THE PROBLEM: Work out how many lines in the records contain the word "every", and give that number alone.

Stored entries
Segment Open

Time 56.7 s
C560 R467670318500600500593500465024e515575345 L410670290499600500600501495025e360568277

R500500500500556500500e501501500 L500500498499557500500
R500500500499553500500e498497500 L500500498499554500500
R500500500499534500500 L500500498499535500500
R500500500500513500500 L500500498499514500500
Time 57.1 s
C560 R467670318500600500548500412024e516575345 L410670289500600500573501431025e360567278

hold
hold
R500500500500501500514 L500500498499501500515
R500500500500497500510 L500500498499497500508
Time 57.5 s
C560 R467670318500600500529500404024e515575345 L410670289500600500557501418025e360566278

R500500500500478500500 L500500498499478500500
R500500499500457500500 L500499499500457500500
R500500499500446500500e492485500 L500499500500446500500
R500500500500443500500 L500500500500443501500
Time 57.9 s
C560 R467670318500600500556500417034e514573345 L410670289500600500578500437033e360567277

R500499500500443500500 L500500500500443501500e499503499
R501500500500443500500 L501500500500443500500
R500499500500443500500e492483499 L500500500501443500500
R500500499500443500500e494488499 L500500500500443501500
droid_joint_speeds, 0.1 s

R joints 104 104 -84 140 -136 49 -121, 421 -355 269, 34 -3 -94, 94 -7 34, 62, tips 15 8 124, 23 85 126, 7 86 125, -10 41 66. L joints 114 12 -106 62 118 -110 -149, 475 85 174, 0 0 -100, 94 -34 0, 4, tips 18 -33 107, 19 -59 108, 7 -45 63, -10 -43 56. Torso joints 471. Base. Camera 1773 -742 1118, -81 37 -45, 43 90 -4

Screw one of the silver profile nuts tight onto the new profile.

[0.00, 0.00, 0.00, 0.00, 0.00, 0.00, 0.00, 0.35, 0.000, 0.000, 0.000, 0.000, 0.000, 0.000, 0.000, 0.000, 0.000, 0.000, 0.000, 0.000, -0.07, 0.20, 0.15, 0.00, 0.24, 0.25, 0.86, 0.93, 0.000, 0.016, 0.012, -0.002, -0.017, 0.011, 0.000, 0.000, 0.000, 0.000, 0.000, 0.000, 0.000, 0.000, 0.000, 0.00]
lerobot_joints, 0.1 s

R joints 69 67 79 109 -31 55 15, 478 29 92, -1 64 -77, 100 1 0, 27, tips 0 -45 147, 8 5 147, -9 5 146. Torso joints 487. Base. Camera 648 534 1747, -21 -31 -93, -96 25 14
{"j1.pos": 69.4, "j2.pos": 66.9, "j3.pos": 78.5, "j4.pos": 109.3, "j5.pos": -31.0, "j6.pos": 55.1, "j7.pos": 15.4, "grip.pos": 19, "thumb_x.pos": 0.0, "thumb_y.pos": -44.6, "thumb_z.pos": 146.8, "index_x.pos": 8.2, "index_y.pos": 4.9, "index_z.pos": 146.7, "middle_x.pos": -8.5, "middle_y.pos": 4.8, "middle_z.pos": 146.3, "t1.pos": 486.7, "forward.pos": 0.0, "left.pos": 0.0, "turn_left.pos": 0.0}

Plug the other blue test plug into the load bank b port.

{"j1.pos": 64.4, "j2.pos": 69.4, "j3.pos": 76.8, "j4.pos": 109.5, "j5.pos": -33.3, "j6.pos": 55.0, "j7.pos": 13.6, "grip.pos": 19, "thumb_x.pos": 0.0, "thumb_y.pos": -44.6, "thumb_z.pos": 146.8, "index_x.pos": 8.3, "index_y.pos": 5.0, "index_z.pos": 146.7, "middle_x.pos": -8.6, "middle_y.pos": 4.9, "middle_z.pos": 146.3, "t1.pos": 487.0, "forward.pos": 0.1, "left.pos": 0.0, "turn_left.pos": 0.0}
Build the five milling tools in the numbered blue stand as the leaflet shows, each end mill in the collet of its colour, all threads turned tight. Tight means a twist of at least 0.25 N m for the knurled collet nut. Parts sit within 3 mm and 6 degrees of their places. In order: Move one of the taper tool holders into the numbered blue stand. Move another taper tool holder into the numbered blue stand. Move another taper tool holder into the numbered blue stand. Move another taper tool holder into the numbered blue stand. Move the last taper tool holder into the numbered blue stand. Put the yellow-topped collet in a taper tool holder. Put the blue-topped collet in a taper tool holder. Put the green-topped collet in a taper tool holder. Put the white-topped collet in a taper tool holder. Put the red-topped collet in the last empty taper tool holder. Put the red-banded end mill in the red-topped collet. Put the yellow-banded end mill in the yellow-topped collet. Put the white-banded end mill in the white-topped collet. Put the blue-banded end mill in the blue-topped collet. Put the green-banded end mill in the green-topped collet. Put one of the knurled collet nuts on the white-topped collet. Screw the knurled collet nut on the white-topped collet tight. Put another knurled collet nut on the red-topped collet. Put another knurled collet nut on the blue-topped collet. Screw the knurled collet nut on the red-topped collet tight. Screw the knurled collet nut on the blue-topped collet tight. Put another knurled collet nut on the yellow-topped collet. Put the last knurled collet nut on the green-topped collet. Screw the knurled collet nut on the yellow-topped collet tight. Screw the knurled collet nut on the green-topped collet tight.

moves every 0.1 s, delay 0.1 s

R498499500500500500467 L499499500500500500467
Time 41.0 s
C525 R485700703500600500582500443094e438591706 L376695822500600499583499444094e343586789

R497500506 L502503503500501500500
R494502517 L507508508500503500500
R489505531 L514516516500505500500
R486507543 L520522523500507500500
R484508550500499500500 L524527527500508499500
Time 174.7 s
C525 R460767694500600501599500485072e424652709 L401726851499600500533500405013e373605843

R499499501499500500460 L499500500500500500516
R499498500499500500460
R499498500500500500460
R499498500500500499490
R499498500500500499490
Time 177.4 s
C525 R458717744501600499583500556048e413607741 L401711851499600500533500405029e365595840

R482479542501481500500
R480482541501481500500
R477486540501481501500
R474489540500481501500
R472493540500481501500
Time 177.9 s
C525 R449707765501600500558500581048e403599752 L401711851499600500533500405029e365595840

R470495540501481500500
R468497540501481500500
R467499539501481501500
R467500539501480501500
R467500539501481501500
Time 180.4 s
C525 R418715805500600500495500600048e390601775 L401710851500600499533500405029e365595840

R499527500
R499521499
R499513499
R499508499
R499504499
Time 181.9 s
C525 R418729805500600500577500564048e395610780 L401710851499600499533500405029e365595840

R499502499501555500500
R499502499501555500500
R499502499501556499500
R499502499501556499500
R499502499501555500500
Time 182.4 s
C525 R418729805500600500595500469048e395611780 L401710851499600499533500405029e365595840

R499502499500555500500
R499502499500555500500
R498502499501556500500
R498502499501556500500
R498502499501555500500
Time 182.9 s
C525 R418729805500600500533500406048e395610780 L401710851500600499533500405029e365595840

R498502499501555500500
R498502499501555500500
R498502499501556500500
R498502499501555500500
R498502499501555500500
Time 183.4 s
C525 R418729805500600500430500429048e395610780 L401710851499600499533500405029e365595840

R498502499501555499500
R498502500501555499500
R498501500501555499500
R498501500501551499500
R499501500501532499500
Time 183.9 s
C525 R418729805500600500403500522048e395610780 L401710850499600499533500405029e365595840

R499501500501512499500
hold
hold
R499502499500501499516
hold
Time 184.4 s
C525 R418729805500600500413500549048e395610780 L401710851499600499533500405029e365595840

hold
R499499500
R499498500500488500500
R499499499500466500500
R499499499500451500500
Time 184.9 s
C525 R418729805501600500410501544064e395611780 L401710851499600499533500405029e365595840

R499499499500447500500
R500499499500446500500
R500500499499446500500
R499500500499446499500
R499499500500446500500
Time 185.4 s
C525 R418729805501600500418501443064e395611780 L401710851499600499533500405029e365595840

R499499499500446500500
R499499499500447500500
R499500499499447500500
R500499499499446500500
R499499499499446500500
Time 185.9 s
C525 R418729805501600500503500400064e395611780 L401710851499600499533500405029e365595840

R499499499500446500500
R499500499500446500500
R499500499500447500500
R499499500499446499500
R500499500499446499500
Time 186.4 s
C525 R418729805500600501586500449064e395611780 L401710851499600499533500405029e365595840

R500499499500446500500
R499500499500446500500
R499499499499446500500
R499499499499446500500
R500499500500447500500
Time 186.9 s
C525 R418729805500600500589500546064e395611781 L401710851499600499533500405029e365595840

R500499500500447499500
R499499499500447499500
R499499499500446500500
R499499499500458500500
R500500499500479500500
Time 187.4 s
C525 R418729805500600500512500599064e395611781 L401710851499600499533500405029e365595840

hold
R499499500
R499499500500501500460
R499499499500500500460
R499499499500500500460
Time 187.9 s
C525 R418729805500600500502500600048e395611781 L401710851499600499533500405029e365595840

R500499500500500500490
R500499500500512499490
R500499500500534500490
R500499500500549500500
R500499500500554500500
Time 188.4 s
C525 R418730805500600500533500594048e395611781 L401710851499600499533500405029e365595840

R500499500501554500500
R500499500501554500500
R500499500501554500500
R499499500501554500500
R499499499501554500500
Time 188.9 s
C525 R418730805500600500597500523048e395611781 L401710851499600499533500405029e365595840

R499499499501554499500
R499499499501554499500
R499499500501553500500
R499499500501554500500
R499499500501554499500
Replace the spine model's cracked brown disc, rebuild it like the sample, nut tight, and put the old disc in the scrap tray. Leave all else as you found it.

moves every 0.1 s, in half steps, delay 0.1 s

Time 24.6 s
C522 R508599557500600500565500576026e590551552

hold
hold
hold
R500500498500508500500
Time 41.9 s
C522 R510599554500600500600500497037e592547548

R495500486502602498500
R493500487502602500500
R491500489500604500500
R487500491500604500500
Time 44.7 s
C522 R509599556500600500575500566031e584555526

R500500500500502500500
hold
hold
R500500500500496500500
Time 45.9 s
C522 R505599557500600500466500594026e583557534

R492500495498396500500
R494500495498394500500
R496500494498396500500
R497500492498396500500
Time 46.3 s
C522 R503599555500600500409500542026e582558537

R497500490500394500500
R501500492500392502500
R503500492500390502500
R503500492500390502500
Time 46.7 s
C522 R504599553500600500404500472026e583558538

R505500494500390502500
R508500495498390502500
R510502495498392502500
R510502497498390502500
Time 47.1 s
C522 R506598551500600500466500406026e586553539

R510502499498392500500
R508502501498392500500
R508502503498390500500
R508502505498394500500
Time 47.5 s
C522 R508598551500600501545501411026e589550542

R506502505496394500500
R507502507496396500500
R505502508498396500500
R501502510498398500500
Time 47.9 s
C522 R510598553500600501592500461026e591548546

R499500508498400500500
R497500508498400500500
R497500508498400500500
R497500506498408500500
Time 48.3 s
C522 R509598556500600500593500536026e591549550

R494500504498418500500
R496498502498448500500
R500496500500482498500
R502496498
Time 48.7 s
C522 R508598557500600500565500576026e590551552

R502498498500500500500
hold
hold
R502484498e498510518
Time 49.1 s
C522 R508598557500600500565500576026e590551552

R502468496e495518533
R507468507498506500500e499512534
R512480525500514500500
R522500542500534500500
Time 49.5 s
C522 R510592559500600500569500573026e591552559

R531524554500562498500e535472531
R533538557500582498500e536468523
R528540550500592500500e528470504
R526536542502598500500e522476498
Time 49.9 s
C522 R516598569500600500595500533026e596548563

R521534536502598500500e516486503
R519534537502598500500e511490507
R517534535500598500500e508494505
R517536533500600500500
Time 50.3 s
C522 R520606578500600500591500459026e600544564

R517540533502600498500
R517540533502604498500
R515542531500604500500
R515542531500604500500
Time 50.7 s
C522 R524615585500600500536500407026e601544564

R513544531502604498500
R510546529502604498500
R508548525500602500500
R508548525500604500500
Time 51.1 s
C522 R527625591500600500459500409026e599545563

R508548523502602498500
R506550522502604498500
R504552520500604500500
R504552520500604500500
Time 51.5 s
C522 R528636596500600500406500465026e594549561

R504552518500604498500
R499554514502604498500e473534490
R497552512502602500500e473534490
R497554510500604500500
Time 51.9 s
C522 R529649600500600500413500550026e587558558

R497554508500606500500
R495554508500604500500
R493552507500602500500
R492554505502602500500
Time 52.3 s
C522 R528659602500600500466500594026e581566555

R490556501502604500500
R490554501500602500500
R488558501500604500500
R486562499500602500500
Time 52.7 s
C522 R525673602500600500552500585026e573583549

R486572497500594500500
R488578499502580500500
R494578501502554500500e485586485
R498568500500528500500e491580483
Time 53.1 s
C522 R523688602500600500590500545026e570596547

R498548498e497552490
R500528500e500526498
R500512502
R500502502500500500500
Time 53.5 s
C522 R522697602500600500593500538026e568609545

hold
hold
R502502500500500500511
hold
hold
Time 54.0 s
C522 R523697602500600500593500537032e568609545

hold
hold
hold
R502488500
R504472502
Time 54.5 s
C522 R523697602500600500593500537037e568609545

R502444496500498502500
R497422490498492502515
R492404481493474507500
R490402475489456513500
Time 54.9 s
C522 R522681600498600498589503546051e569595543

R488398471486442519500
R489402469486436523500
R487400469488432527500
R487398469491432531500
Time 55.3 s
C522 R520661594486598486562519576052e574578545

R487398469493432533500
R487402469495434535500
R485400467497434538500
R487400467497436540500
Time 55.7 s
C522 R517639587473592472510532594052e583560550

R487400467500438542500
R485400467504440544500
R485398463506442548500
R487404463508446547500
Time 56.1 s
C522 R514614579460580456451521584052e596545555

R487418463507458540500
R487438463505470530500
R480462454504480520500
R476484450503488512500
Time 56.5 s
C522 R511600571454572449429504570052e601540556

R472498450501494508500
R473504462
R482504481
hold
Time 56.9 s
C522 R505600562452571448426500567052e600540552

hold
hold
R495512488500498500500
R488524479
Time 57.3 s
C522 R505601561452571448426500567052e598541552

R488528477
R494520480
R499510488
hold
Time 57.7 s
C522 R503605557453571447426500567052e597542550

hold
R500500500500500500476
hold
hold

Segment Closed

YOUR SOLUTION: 2